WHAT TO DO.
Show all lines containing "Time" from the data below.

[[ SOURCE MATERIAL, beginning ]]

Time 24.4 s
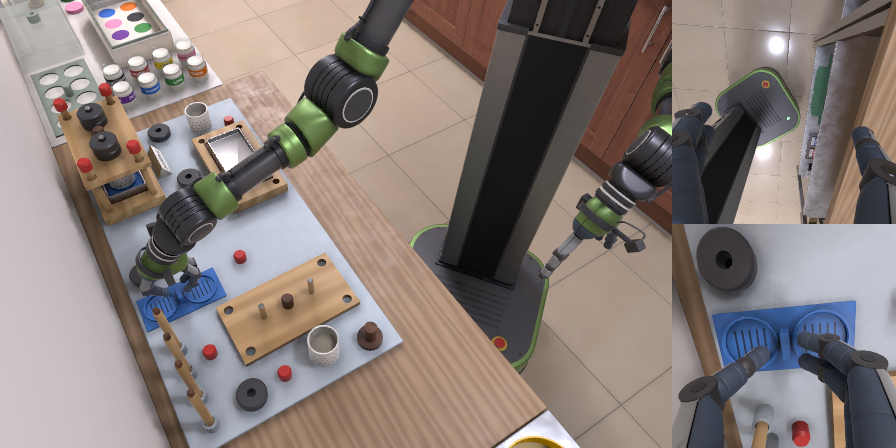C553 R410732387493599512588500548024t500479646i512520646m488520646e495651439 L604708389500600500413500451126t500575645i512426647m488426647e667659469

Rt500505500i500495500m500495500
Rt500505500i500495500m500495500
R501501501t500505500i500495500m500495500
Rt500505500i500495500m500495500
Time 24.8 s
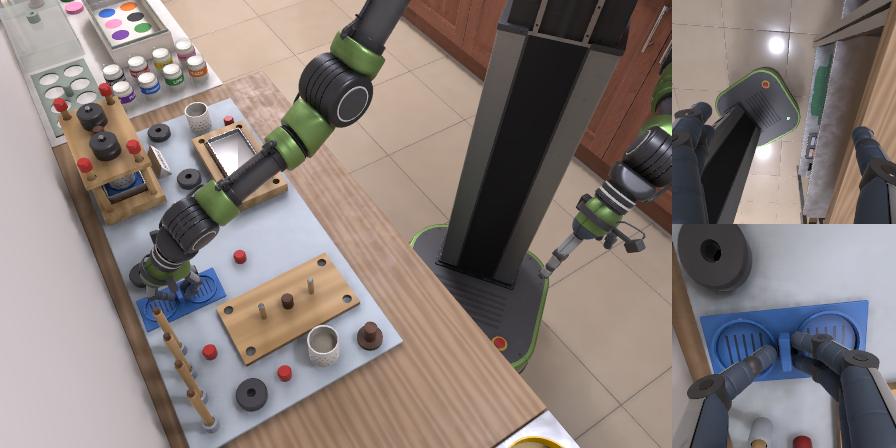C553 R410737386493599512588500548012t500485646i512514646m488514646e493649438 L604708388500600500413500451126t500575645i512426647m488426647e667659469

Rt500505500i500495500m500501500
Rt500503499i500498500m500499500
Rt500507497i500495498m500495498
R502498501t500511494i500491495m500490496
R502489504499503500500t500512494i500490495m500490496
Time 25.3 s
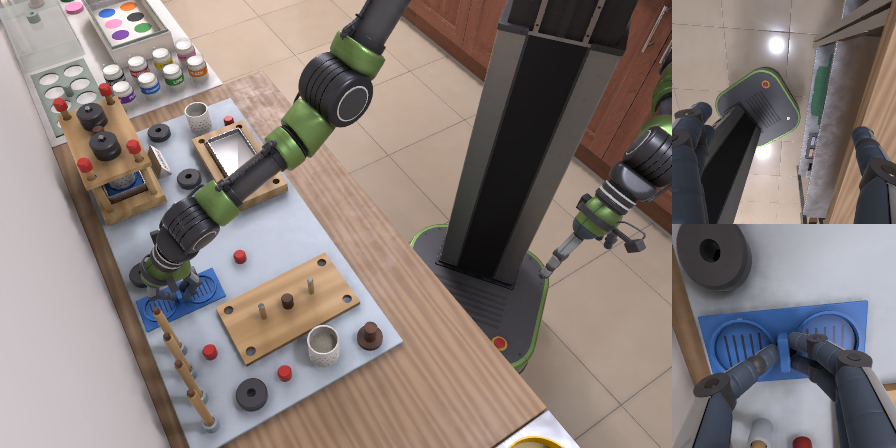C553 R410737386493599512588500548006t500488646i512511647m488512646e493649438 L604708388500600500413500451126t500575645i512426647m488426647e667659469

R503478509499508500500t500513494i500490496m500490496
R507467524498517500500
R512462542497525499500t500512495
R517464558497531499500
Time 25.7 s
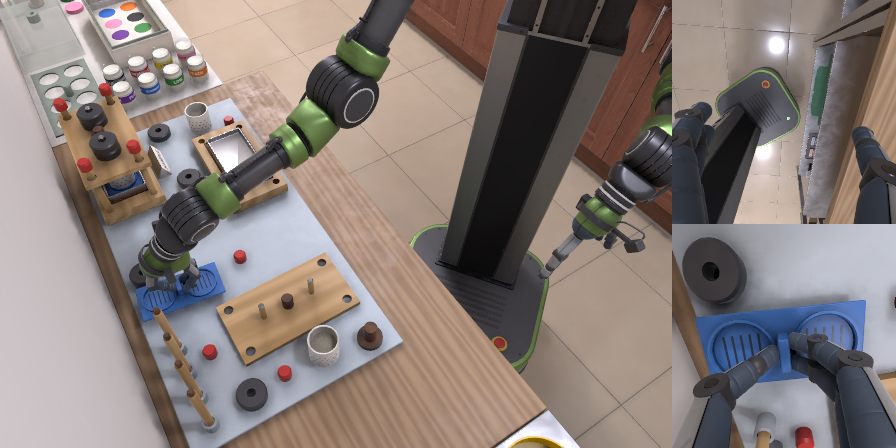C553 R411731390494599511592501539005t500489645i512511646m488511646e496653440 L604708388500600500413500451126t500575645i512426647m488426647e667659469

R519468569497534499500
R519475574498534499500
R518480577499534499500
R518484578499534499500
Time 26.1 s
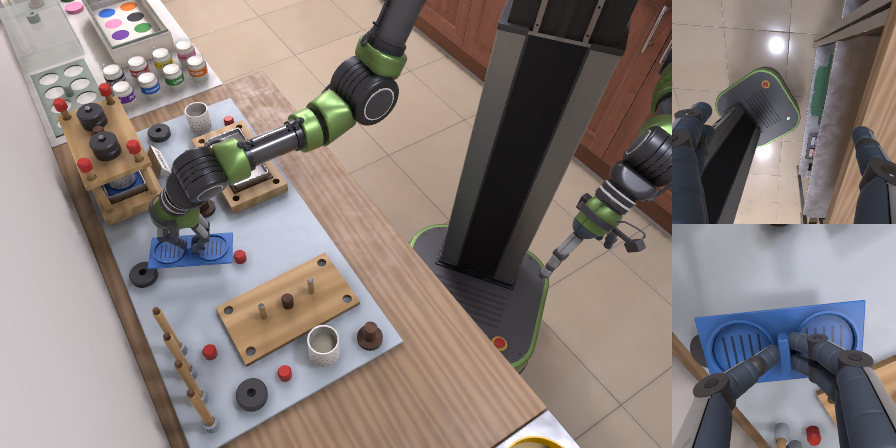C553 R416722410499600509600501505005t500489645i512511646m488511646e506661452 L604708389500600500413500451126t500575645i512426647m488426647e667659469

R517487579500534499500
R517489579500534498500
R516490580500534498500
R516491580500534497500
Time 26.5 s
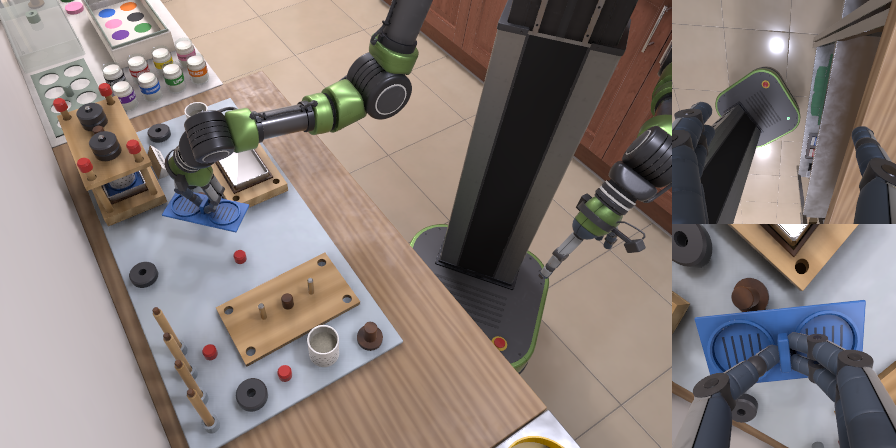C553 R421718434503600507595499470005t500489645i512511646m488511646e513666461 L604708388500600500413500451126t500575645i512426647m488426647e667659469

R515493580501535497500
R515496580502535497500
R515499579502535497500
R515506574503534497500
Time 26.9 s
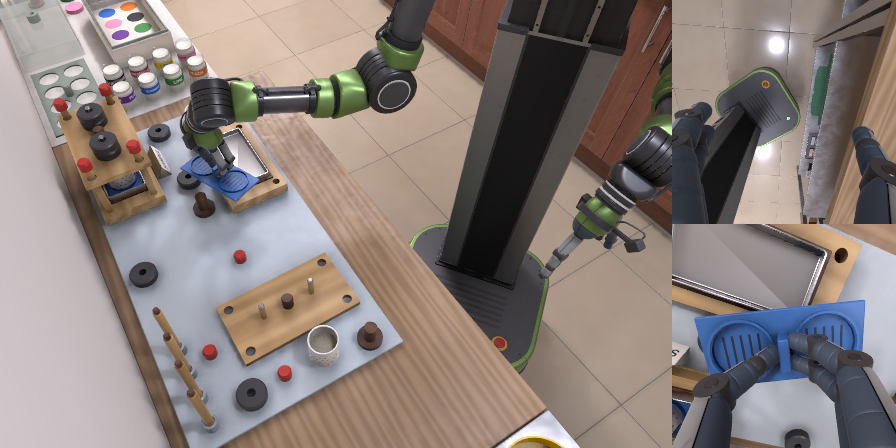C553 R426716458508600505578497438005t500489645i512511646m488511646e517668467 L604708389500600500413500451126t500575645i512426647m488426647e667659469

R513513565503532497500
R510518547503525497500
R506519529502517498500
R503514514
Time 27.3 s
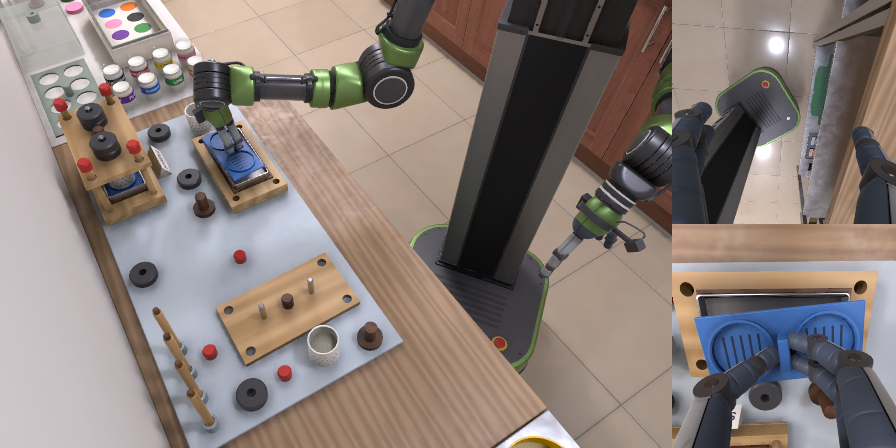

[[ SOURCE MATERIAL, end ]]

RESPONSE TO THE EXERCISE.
Time 24.4 s
Time 24.8 s
Time 25.3 s
Time 25.7 s
Time 26.1 s
Time 26.5 s
Time 26.9 s
Time 27.3 s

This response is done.